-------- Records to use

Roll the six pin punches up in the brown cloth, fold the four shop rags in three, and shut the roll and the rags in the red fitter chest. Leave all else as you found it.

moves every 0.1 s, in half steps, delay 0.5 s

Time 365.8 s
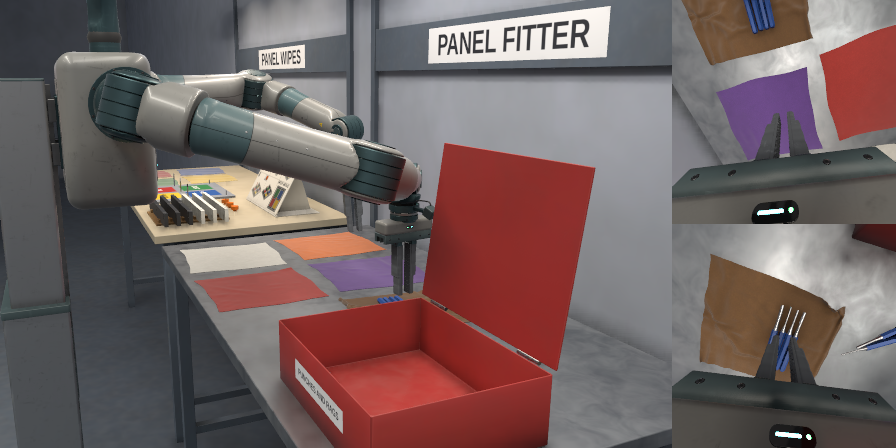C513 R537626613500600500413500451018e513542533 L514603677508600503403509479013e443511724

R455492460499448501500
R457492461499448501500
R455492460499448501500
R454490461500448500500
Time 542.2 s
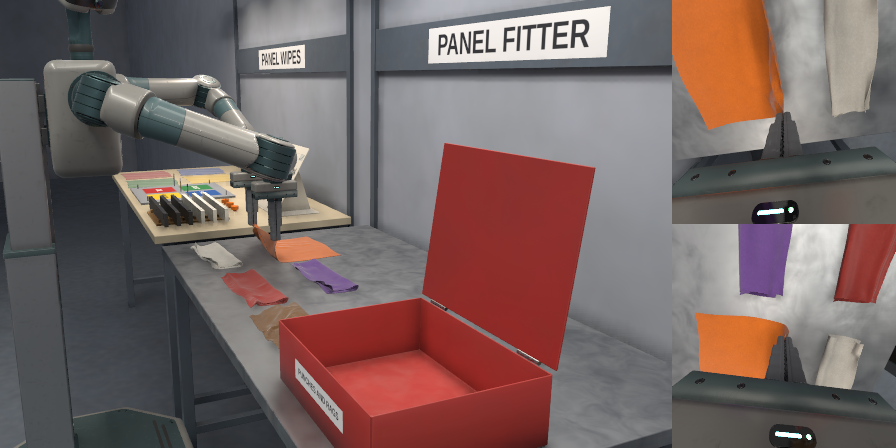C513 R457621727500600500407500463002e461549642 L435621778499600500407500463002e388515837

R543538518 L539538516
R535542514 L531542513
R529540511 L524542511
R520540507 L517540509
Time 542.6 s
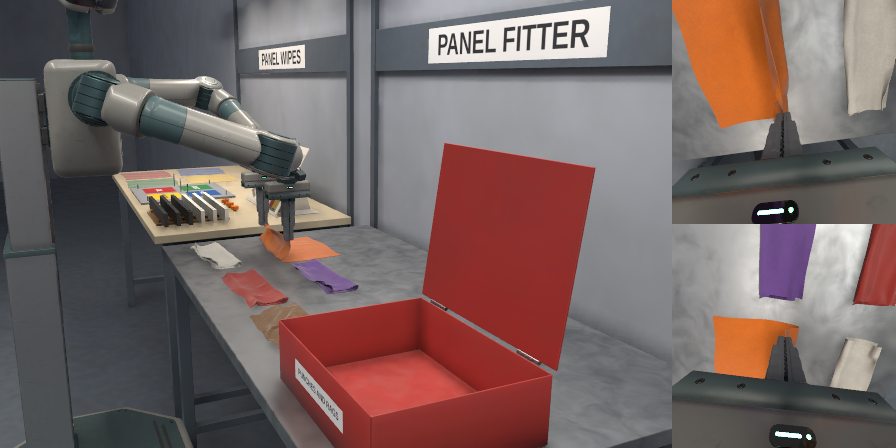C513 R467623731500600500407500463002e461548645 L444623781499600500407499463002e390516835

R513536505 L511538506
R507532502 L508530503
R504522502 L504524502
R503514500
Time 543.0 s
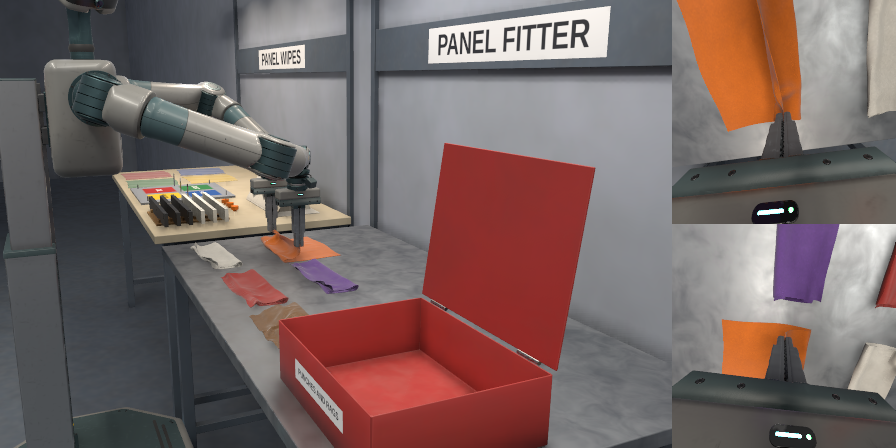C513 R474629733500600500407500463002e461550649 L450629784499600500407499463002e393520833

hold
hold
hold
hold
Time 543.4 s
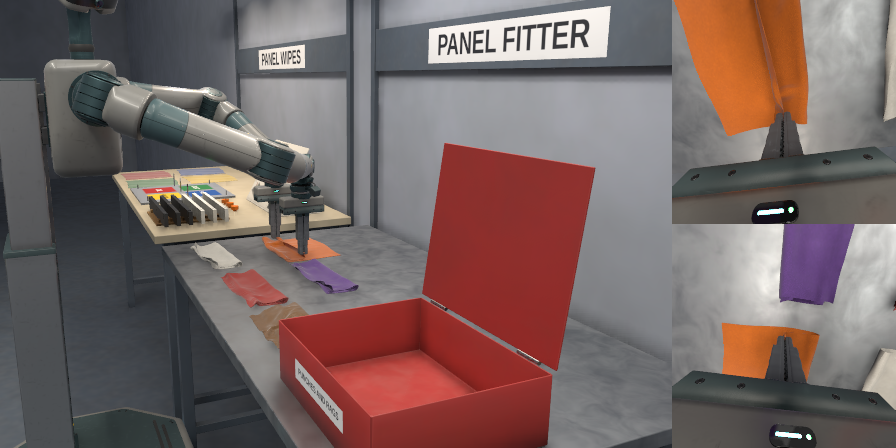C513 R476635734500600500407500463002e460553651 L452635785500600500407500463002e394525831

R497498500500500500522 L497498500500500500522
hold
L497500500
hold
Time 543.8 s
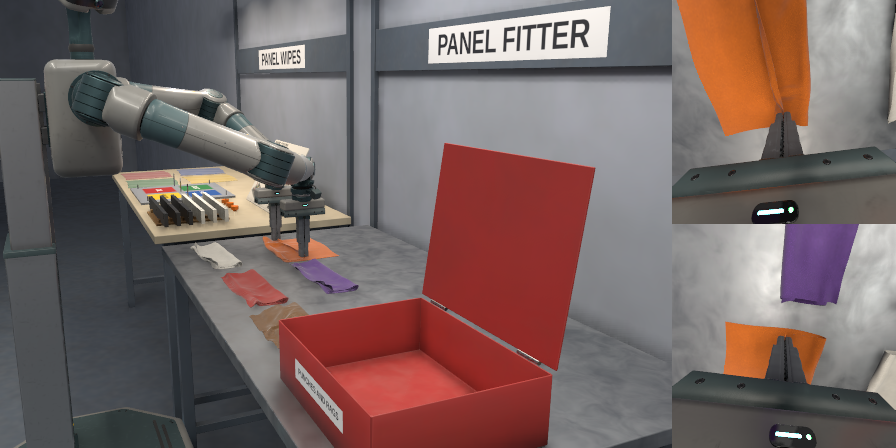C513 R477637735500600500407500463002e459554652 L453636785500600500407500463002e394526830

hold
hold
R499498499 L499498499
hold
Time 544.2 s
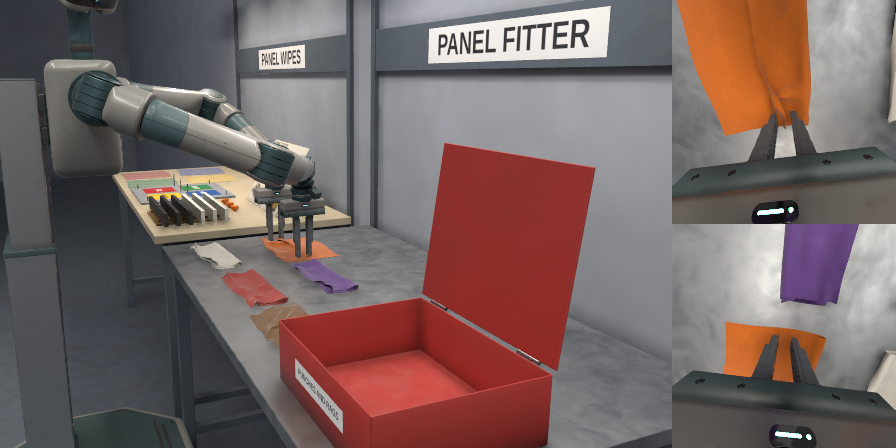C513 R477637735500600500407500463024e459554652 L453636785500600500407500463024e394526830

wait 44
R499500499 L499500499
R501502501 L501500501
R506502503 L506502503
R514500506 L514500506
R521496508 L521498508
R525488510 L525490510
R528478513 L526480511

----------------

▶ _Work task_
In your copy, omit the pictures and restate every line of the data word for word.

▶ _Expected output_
Roll the six pin punches up in the brown cloth, fold the four shop rags in three, and shut the roll and the rags in the red fitter chest. Leave all else as you found it.

moves every 0.1 s, in half steps, delay 0.5 s

Time 365.8 s
C513 R537626613500600500413500451018e513542533 L514603677508600503403509479013e443511724

R455492460499448501500
R457492461499448501500
R455492460499448501500
R454490461500448500500
Time 542.2 s
C513 R457621727500600500407500463002e461549642 L435621778499600500407500463002e388515837

R543538518 L539538516
R535542514 L531542513
R529540511 L524542511
R520540507 L517540509
Time 542.6 s
C513 R467623731500600500407500463002e461548645 L444623781499600500407499463002e390516835

R513536505 L511538506
R507532502 L508530503
R504522502 L504524502
R503514500
Time 543.0 s
C513 R474629733500600500407500463002e461550649 L450629784499600500407499463002e393520833

hold
hold
hold
hold
Time 543.4 s
C513 R476635734500600500407500463002e460553651 L452635785500600500407500463002e394525831

R497498500500500500522 L497498500500500500522
hold
L497500500
hold
Time 543.8 s
C513 R477637735500600500407500463002e459554652 L453636785500600500407500463002e394526830

hold
hold
R499498499 L499498499
hold
Time 544.2 s
C513 R477637735500600500407500463024e459554652 L453636785500600500407500463024e394526830

wait 44
R499500499 L499500499
R501502501 L501500501
R506502503 L506502503
R514500506 L514500506
R521496508 L521498508
R525488510 L525490510
R528478513 L526480511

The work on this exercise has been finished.